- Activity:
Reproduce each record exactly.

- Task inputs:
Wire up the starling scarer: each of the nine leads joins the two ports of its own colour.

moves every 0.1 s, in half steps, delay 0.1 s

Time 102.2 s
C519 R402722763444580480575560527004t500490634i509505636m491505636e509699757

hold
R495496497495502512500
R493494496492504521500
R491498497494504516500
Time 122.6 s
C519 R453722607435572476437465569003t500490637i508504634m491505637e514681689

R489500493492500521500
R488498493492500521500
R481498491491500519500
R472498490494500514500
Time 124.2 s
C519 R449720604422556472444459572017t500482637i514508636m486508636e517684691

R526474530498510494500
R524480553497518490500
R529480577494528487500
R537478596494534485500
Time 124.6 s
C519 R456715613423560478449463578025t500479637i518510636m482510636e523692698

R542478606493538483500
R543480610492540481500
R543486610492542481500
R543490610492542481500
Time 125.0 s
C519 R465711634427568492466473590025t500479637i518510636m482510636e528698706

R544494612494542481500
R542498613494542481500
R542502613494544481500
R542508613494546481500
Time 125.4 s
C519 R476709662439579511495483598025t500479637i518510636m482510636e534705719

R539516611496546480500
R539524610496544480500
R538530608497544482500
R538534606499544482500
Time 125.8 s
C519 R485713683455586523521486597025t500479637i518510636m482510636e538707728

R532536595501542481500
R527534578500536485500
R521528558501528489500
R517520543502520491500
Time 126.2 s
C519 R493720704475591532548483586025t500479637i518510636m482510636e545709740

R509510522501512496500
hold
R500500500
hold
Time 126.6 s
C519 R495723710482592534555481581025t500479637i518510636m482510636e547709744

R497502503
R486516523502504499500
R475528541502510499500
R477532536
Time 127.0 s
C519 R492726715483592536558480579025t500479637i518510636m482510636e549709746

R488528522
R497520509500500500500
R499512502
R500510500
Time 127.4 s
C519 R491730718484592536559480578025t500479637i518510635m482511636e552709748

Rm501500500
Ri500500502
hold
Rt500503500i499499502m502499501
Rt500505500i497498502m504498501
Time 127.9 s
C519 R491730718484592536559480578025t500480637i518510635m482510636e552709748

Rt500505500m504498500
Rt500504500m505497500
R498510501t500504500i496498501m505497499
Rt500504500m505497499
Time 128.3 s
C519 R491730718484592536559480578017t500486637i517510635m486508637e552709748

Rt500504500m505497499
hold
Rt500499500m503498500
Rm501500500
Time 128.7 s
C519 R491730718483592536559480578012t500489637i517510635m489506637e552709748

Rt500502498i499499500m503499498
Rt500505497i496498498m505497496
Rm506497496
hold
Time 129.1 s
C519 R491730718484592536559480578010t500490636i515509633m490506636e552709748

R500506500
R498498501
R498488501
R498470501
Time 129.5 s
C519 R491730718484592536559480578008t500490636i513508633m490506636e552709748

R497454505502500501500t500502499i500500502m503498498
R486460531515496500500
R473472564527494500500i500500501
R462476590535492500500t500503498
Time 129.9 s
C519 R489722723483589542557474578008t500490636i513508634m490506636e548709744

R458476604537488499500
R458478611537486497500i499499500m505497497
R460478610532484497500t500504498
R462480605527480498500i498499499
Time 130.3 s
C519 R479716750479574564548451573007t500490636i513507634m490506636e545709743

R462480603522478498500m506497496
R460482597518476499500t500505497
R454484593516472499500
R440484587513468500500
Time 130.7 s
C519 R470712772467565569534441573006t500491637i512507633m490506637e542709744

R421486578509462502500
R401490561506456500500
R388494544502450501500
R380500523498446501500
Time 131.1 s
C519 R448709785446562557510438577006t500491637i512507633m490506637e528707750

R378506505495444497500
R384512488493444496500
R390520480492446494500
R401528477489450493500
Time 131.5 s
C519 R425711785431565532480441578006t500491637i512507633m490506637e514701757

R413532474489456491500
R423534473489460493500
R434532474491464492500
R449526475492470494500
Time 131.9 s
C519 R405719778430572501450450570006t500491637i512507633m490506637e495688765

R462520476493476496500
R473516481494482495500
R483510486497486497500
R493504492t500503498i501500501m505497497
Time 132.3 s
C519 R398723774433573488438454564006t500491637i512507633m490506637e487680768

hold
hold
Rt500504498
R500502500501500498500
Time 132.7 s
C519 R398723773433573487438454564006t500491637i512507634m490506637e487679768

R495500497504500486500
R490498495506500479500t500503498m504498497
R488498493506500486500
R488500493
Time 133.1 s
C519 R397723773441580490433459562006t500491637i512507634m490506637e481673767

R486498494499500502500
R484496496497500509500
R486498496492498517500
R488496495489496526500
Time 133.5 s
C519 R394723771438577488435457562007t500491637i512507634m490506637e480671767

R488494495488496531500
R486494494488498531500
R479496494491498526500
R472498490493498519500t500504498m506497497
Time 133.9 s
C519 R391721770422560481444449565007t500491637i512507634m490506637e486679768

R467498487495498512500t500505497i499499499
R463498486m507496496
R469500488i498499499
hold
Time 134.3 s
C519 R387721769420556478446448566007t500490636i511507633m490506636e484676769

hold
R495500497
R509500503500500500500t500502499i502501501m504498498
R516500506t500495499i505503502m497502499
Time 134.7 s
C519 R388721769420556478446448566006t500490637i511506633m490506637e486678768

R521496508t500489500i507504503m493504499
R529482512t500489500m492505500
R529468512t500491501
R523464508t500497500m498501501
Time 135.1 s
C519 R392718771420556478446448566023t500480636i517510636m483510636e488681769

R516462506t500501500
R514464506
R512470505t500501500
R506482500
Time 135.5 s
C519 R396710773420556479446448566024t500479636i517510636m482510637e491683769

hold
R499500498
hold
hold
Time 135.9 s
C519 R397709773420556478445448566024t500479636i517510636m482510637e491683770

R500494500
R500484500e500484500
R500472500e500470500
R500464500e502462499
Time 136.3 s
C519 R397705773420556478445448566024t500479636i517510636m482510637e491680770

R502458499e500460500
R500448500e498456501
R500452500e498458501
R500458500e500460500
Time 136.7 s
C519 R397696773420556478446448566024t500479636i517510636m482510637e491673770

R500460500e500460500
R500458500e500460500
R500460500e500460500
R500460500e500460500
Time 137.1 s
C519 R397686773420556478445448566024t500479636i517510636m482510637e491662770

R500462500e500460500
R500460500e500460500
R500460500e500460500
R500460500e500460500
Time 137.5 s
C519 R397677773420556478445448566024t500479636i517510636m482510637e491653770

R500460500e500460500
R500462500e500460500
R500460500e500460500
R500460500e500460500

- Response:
Wire up the starling scarer: each of the nine leads joins the two ports of its own colour.

moves every 0.1 s, in half steps, delay 0.1 s

Time 102.2 s
C519 R402722763444580480575560527004t500490634i509505636m491505636e509699757

hold
R495496497495502512500
R493494496492504521500
R491498497494504516500
Time 122.6 s
C519 R453722607435572476437465569003t500490637i508504634m491505637e514681689

R489500493492500521500
R488498493492500521500
R481498491491500519500
R472498490494500514500
Time 124.2 s
C519 R449720604422556472444459572017t500482637i514508636m486508636e517684691

R526474530498510494500
R524480553497518490500
R529480577494528487500
R537478596494534485500
Time 124.6 s
C519 R456715613423560478449463578025t500479637i518510636m482510636e523692698

R542478606493538483500
R543480610492540481500
R543486610492542481500
R543490610492542481500
Time 125.0 s
C519 R465711634427568492466473590025t500479637i518510636m482510636e528698706

R544494612494542481500
R542498613494542481500
R542502613494544481500
R542508613494546481500
Time 125.4 s
C519 R476709662439579511495483598025t500479637i518510636m482510636e534705719

R539516611496546480500
R539524610496544480500
R538530608497544482500
R538534606499544482500
Time 125.8 s
C519 R485713683455586523521486597025t500479637i518510636m482510636e538707728

R532536595501542481500
R527534578500536485500
R521528558501528489500
R517520543502520491500
Time 126.2 s
C519 R493720704475591532548483586025t500479637i518510636m482510636e545709740

R509510522501512496500
hold
R500500500
hold
Time 126.6 s
C519 R495723710482592534555481581025t500479637i518510636m482510636e547709744

R497502503
R486516523502504499500
R475528541502510499500
R477532536
Time 127.0 s
C519 R492726715483592536558480579025t500479637i518510636m482510636e549709746

R488528522
R497520509500500500500
R499512502
R500510500
Time 127.4 s
C519 R491730718484592536559480578025t500479637i518510635m482511636e552709748

Rm501500500
Ri500500502
hold
Rt500503500i499499502m502499501
Rt500505500i497498502m504498501
Time 127.9 s
C519 R491730718484592536559480578025t500480637i518510635m482510636e552709748

Rt500505500m504498500
Rt500504500m505497500
R498510501t500504500i496498501m505497499
Rt500504500m505497499
Time 128.3 s
C519 R491730718484592536559480578017t500486637i517510635m486508637e552709748

Rt500504500m505497499
hold
Rt500499500m503498500
Rm501500500
Time 128.7 s
C519 R491730718483592536559480578012t500489637i517510635m489506637e552709748

Rt500502498i499499500m503499498
Rt500505497i496498498m505497496
Rm506497496
hold
Time 129.1 s
C519 R491730718484592536559480578010t500490636i515509633m490506636e552709748

R500506500
R498498501
R498488501
R498470501
Time 129.5 s
C519 R491730718484592536559480578008t500490636i513508633m490506636e552709748

R497454505502500501500t500502499i500500502m503498498
R486460531515496500500
R473472564527494500500i500500501
R462476590535492500500t500503498
Time 129.9 s
C519 R489722723483589542557474578008t500490636i513508634m490506636e548709744

R458476604537488499500
R458478611537486497500i499499500m505497497
R460478610532484497500t500504498
R462480605527480498500i498499499
Time 130.3 s
C519 R479716750479574564548451573007t500490636i513507634m490506636e545709743

R462480603522478498500m506497496
R460482597518476499500t500505497
R454484593516472499500
R440484587513468500500
Time 130.7 s
C519 R470712772467565569534441573006t500491637i512507633m490506637e542709744

R421486578509462502500
R401490561506456500500
R388494544502450501500
R380500523498446501500
Time 131.1 s
C519 R448709785446562557510438577006t500491637i512507633m490506637e528707750

R378506505495444497500
R384512488493444496500
R390520480492446494500
R401528477489450493500
Time 131.5 s
C519 R425711785431565532480441578006t500491637i512507633m490506637e514701757

R413532474489456491500
R423534473489460493500
R434532474491464492500
R449526475492470494500
Time 131.9 s
C519 R405719778430572501450450570006t500491637i512507633m490506637e495688765

R462520476493476496500
R473516481494482495500
R483510486497486497500
R493504492t500503498i501500501m505497497
Time 132.3 s
C519 R398723774433573488438454564006t500491637i512507633m490506637e487680768

hold
hold
Rt500504498
R500502500501500498500
Time 132.7 s
C519 R398723773433573487438454564006t500491637i512507634m490506637e487679768

R495500497504500486500
R490498495506500479500t500503498m504498497
R488498493506500486500
R488500493
Time 133.1 s
C519 R397723773441580490433459562006t500491637i512507634m490506637e481673767

R486498494499500502500
R484496496497500509500
R486498496492498517500
R488496495489496526500
Time 133.5 s
C519 R394723771438577488435457562007t500491637i512507634m490506637e480671767

R488494495488496531500
R486494494488498531500
R479496494491498526500
R472498490493498519500t500504498m506497497
Time 133.9 s
C519 R391721770422560481444449565007t500491637i512507634m490506637e486679768

R467498487495498512500t500505497i499499499
R463498486m507496496
R469500488i498499499
hold
Time 134.3 s
C519 R387721769420556478446448566007t500490636i511507633m490506636e484676769

hold
R495500497
R509500503500500500500t500502499i502501501m504498498
R516500506t500495499i505503502m497502499
Time 134.7 s
C519 R388721769420556478446448566006t500490637i511506633m490506637e486678768

R521496508t500489500i507504503m493504499
R529482512t500489500m492505500
R529468512t500491501
R523464508t500497500m498501501
Time 135.1 s
C519 R392718771420556478446448566023t500480636i517510636m483510636e488681769

R516462506t500501500
R514464506
R512470505t500501500
R506482500
Time 135.5 s
C519 R396710773420556479446448566024t500479636i517510636m482510637e491683769

hold
R499500498
hold
hold
Time 135.9 s
C519 R397709773420556478445448566024t500479636i517510636m482510637e491683770

R500494500
R500484500e500484500
R500472500e500470500
R500464500e502462499
Time 136.3 s
C519 R397705773420556478445448566024t500479636i517510636m482510637e491680770

R502458499e500460500
R500448500e498456501
R500452500e498458501
R500458500e500460500
Time 136.7 s
C519 R397696773420556478446448566024t500479636i517510636m482510637e491673770

R500460500e500460500
R500458500e500460500
R500460500e500460500
R500460500e500460500
Time 137.1 s
C519 R397686773420556478445448566024t500479636i517510636m482510637e491662770

R500462500e500460500
R500460500e500460500
R500460500e500460500
R500460500e500460500
Time 137.5 s
C519 R397677773420556478445448566024t500479636i517510636m482510637e491653770

R500460500e500460500
R500462500e500460500
R500460500e500460500
R500460500e500460500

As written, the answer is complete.